【AGC025B】RGB Color
【AGC025B】RGB Color
题面描述
Takahashi has a tower which is divided into \(N\) layers. Initially, all the layers are uncolored. Takahashi is going to paint some of the layers in red, green or blue to make a beautiful tower. He defines the beauty of the tower as follows:
The beauty of the tower is the sum of the scores of the \(N\) layers, where the score of a layer is \(A\) if the layer is painted red, \(A+B\) if the layer is painted green, \(B\) if the layer is painted blue, and 0 if the layer is uncolored.
Here, \(A\) and \(B\) are positive integer constants given beforehand. Also note that a layer may not be painted in two or more colors.
Takahashi is planning to paint the tower so that the beauty of the tower becomes exactly \(K\). How many such ways are there to paint the tower? Find the count modulo 998244353. Two ways to paint the tower are considered different when there exists a layer that is painted in different colors, or a layer that is painted in some color in one of the ways and not in the other.
翻译
你有 \(n\) 个格子排成一排,每个格子可以涂成红、蓝、绿或不涂色,得分分别为 \(A\) , \(B\) , \(A + B\) , \(0\) 。

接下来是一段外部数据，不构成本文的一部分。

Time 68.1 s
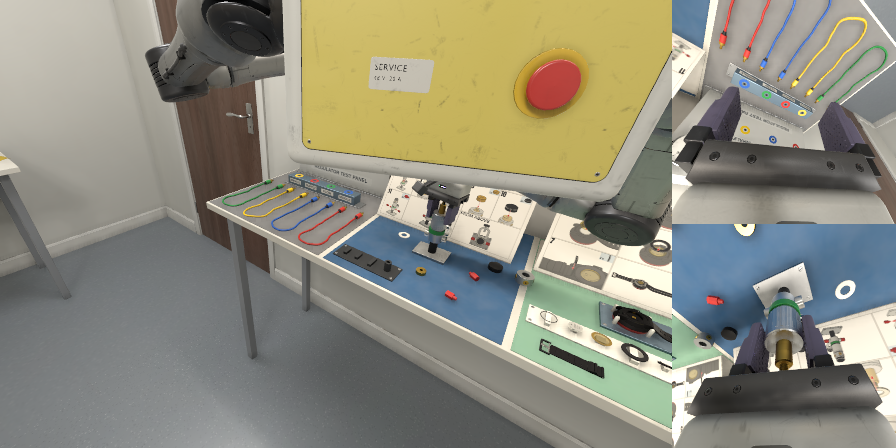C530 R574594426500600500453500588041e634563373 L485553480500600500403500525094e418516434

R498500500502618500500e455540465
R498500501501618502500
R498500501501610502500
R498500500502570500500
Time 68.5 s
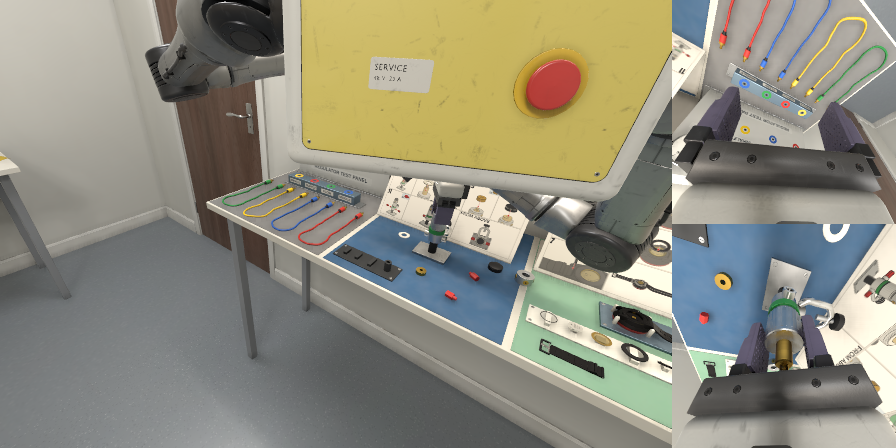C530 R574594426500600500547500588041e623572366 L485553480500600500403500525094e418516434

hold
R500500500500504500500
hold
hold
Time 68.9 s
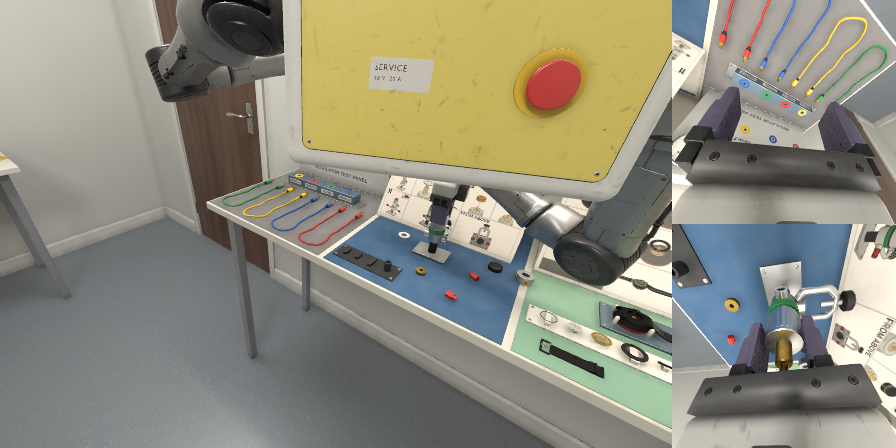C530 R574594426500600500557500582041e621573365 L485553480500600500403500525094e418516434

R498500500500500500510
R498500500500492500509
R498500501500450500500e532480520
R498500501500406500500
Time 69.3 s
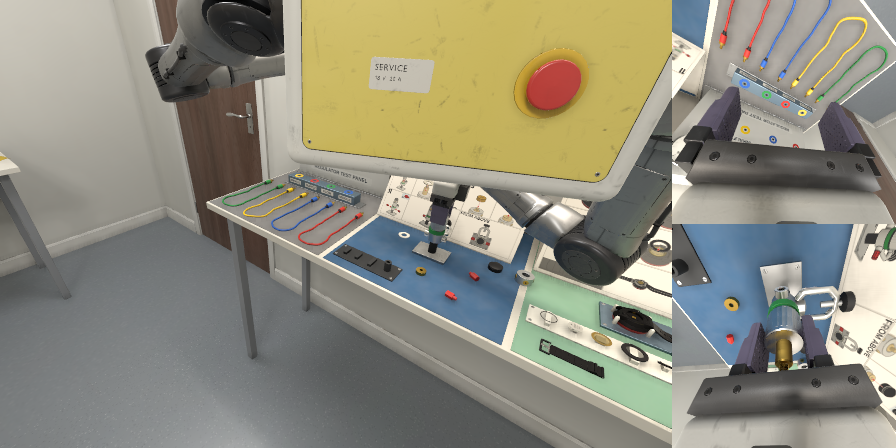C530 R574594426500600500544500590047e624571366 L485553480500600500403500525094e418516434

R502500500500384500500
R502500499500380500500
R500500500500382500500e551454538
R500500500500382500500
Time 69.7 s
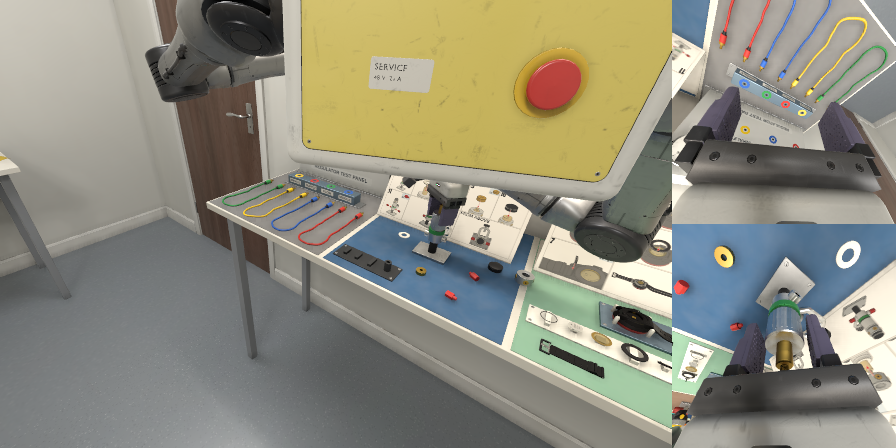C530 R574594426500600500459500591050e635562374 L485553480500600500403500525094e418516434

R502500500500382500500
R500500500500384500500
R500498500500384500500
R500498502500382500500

求使总得分为 \(K\) 的方案数,答案对 \(998244353\) 取模
思路
其实感觉主要是翻译的锅导致大家做不出来。
注意到题面中的信息 A+B if the layer is painted green
为什么用 \(A+B\) ?
因为绿色是红色加蓝色。
这提示了我们将绿色看为红色和蓝色都填。
那么题意就变成了 \(n\) 个格子,每个格子填红、蓝或者都填或者都都不填。
那么我们就可以用组合数随便算了。
枚举红色填的个数(包含两种颜色都填),可以直接算出蓝色的个数。
\(\tbinom{n}{cnt} * \tbinom{n}{\frac{k – cnt * a}{b}}\)
代码
/*
* @Copyright: Copyright © 2021 昕橘玥
* @Powered: Powered by .NET 5.0 on Kubernetes
* @Author: JuyueXin.
* @Date: 2021-09-17 18:20:28
* @Email: 8950466@qq.com
* @Last Modified by: JuyueXin.
* @Last Modified time: 2021-09-17 18:57:07
*/
#include <bits/stdc++.h>
using namespace std;
#define int long long
int read(int x = 0, bool f = false, char ch = getchar()) {
for (; !isdigit(ch); ch = getchar()) f |= (ch == '-');
for (; isdigit(ch); ch = getchar()) x = (x << 1) + (x << 3) + (ch ^ 48);
return f ? ~x + 1 : x;
}
const int mod = 998244353, N = 3e5 + 5;
int n, m, ans, A, B;
int fac[N], inv[N];
int qpow(int x, int y) {
int ans = 1;
for (; y; y >>= 1, x = (1ll * x * x) % mod) if (y & 1) ans = (1ll * ans * x) % mod;
return ans;
}
int C(int x, int y) {
if (x < y) return 0;
return 1ll * fac[x] * inv[y] % mod * inv[x - y] % mod;
}
signed main() {
n = read(), A = read(), B = read(), m = read(); fac[0] = 1;
for (int i = 1; i <= n; ++i) fac[i] = (1ll * fac[i - 1] * i) % mod;
inv[n] = qpow(fac[n], mod - 2);
for (int i = n - 1; ~i; --i) inv[i] = (1ll * inv[i + 1] * (i + 1)) % mod;
for (int i = 0; i <= n; ++i) {
if (m < i * A) break;
if (!((m - i * A) % B)) ans = (1ll * ans + 1ll * C(n, i) * C(n, (m - i * A) / B) % mod) % mod;
} return printf("%lld\n", ans), 0;
}